Resistance Element Welding of Carbon Fiber Reinforced Thermoplastic Composites to High-Strength Steel

doi:10.16183/j.cnki.jsjtu.2021.271

Abstract

Abstract:

The high strength joining of carbon fiber reinforced nylon 6 composites (CF/PA6) to TWIP980 steel was achieved by resistance element welding (REW). A 304 stainless steel rivet was used as an assistant element. The effect of welding current and welding time on the joint mechanical property was studied. Four joint failure modes with different strengths were identified, and the microstructures of joints, and the interfaces between CF/PA6 and the steel were analyzed. As the melting point and thermal conductivity of CF/PA6 are lower than those of the high-strength steel, it is prone to overheat and decompose during welding. While ensuring the formation of a certain size of weld nugget, avoiding or reducing the decomposition of CF/PA6 is the key to the successful implementation of CF/PA6 high-strength steel REW. By using a hard welding process such as high welding current and short welding time, high strength joints can be obtained while reducing the decomposition of CF/PA6. Based on the failure load of the joint, the weld lobe under the conditions of this study was determined. The process is sensitive to the change of welding time, and the allowable welding time range is narrow. The decomposition of CF/PA6 cannot be avoided completely even when the welding parameters in the weld lobe are employed. Therefore, it is necessary to conduct further research on the temperature field and the nugget formation mechanism of the REW process.

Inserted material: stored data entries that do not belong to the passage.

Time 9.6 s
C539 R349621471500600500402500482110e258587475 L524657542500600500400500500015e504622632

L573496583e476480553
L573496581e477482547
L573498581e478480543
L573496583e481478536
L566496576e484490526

Key words: carbon fiber reinforced thermoplastic composites, twinning induced plasticity steel, resistance element welding, microstructures, mechanical properties

CLC Number:

TG453.9

WANG Yecheng, LI Yang, ZHANG Di, YANG Yue, LUO Zhen. Resistance Element Welding of Carbon Fiber Reinforced Thermoplastic Composites to High-Strength Steel[J]. Journal of Shanghai Jiao Tong University, 2022, 56(10): 1349-1358.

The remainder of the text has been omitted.